Influencing Factors on 3D Printed Material Strength
Different processing factors affect the material strength of a 3D printed material, and they include:
- Part orientation
- Infiltrant type
- Layer thickness
- Extrusion width
- Infill density
These factors are usually the ones assessed when trying to improve the strength of a particular 3D-printed material. Generally, the smaller the layer thickness or height, the better the quality of the 3D print. However, thinner materials are generally not as strong as thicker ones. Again, horizontal orientations are better for 3D printing.
How to Measure 3D Printed Material Strength
As several factors affect material strength, different tests must be carried out to correctly determine 3D printed material strength. Some of these tests are:
- Tension (puncture and stretching)
Challenges That Titanium and Aluminum Face in 3D Printing
Titanium and aluminum are two of the most used metals in many manufacturing industries today. However, they cannot be manufactured with 3D printing straightforwardly. Let’s consider why below.
Aluminum and 3D printing
Aluminum is one of the commonest metals on the planet today and has been used in manufacturing industries since the 1800s. The metal is lightweight, possessing a density of 2710km/m3, which justifies its use in many household products. Moreover, aluminum CNC is generally easy because the metal is moldable, with an elasticity modulus of around 70MPa.
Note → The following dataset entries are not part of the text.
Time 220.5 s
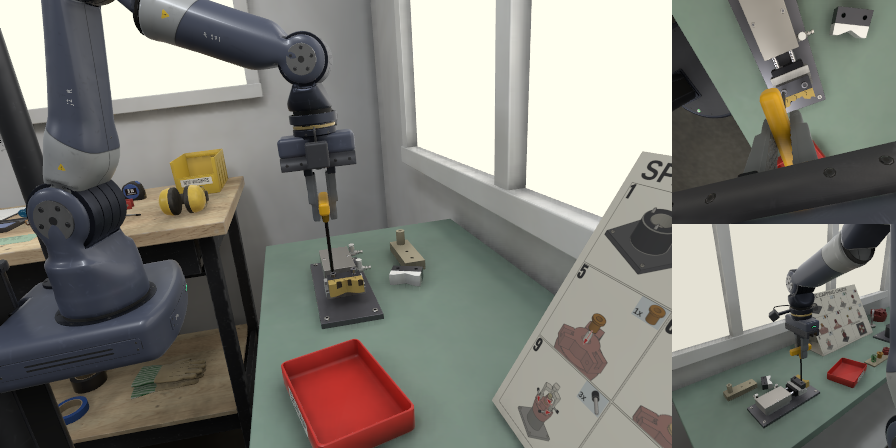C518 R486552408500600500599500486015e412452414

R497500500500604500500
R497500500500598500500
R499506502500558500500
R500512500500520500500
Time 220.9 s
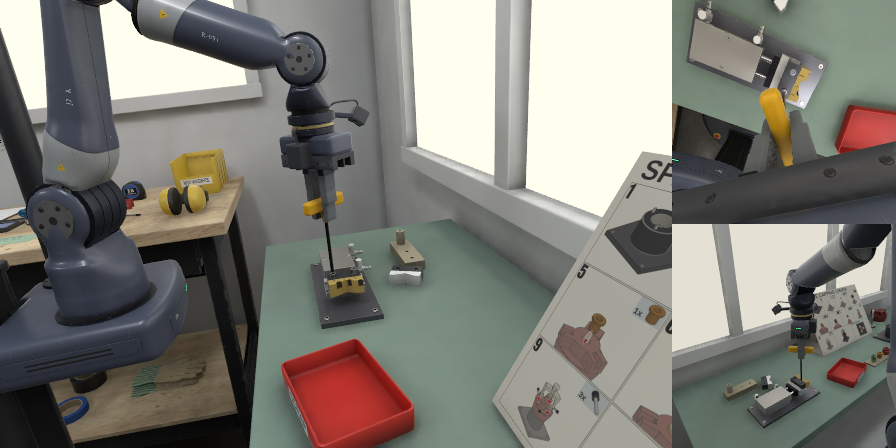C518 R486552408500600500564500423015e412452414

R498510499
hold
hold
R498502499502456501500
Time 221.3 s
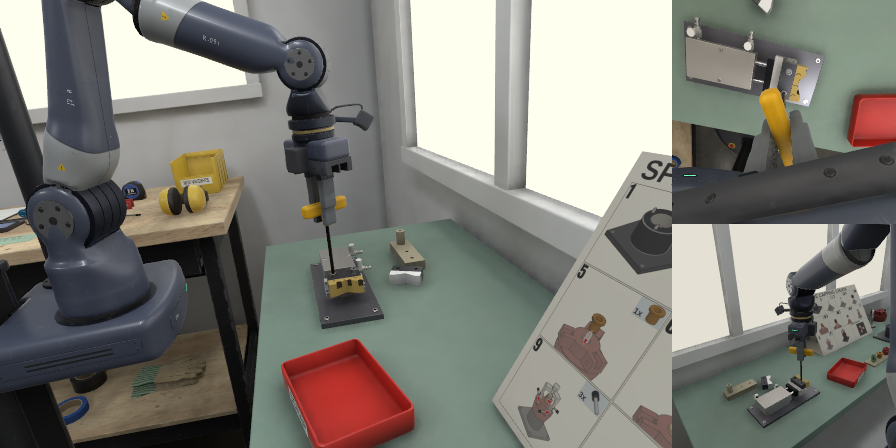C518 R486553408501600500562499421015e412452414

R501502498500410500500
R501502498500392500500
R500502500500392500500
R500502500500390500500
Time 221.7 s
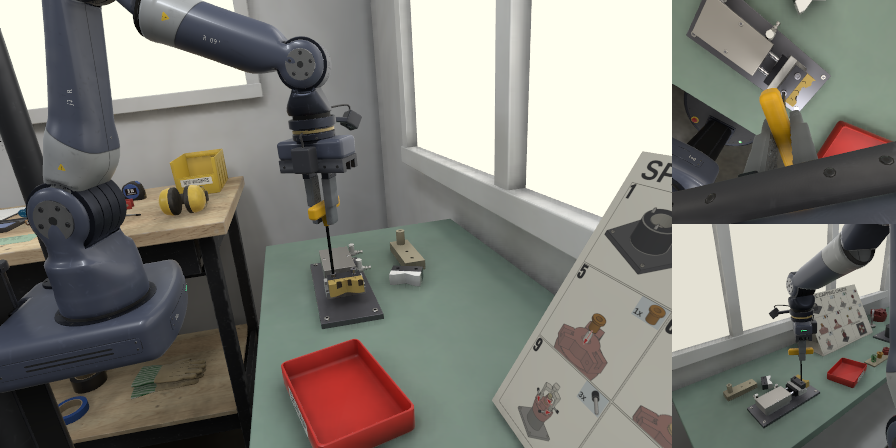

However, aluminum metal alone is not strong enough to be used for metal 3D printing. For many industries to even consider the metal, it has to be alloyed with another suitable metal, like titanium. Also, aluminum metal is prone to cracking and tends to have inconsistent mechanical properties.
Titanium and 3D printing
Titanium metal, like aluminum, is also abundant today. The fact that titanium is corrosion-resistant, more temperature-durable, and lightweight has endeared it to many manufacturers. Over the last few years, the use of titanium has soared in the aerospace, defense, and medical industry.
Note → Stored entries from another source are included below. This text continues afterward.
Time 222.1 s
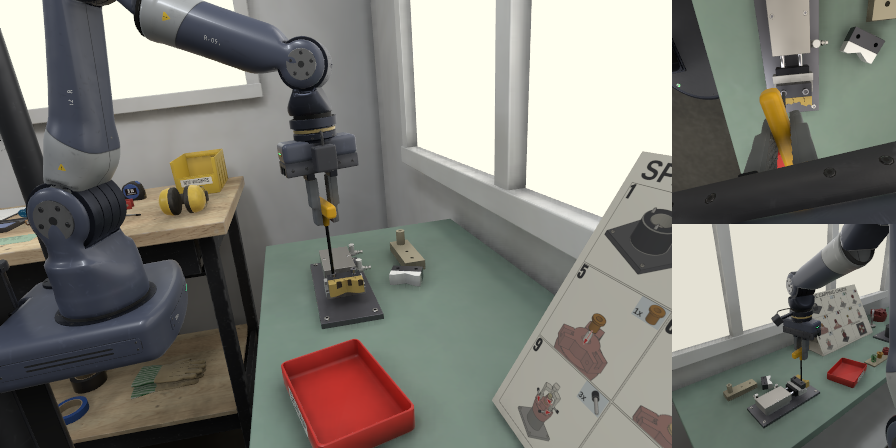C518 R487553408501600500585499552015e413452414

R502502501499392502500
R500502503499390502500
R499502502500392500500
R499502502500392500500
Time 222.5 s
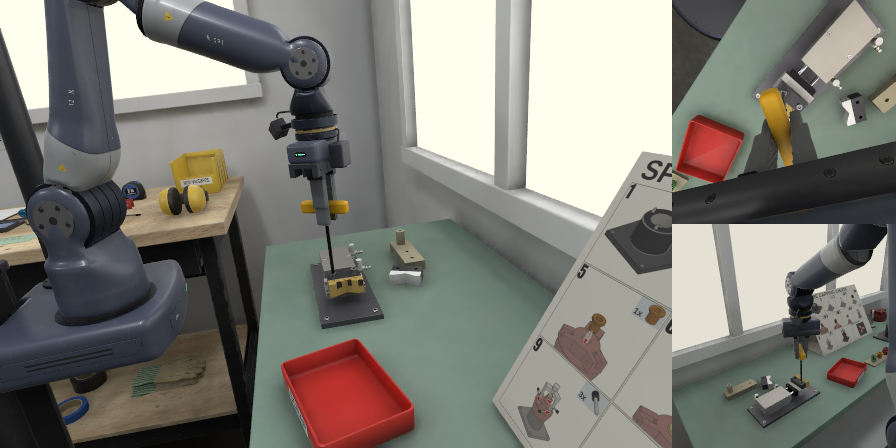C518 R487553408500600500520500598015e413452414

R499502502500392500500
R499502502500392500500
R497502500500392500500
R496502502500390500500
Despite titanium’s accolades as an ideal manufacturing metal, it cannot be 3D machined because of the risk of fire and explosion hazards. This property has also been observed with finely divided aluminum properties.
How to Optimize Titanium and Aluminum for 3D printing
Aluminum is not strong enough for 3D printing. Titanium is also not suitable because of the fire hazard risks it poses. Manufacturers cannot effectively and safely use either of the two metals individually for 3D printing.
One solution that has caught the public eye is sintering branched surfaces on aluminum-matrix composites. This method was used by Russian scientists, with the lead researcher stating that the strength of Aluminium doubled when this method was employed.
This sintering method, done using the Selective Laser Melting (SLM) and Selective Laser Sintering (SLS) additive manufacturing techniques, was successful because of the surface of the metal. The team used nitrides and aluminum oxides, forming tiny layers between particles. These particles then attached to the metal matrix, making it twice as strong.
Another solution that has been explored recently is alloying both metals. The Titanium aluminide (TiAl) alloy is often used where lightweight and high strength/weight ratios are required. This alloy makes up for the individual weaknesses of both metals.
3D printed materials need to be strong. Many metrics can be of use in assessing material, with tensile strength and impact toughness being the commonest. While strength is a good property, balance is key so as not to impact the use of the metal in 3D printing adversely.
Aluminum and titanium are two of the most frequently used metals for manufacturing. However, because of the properties of these metals, they cannot be safely and effectively used for 3D printing. To combat this, Russian researchers have developed a technology that can double the strength of these metals for 3D printing. This new technology is still being tested, but it offers much-needed promise in 3D printing titanium and aluminum fields.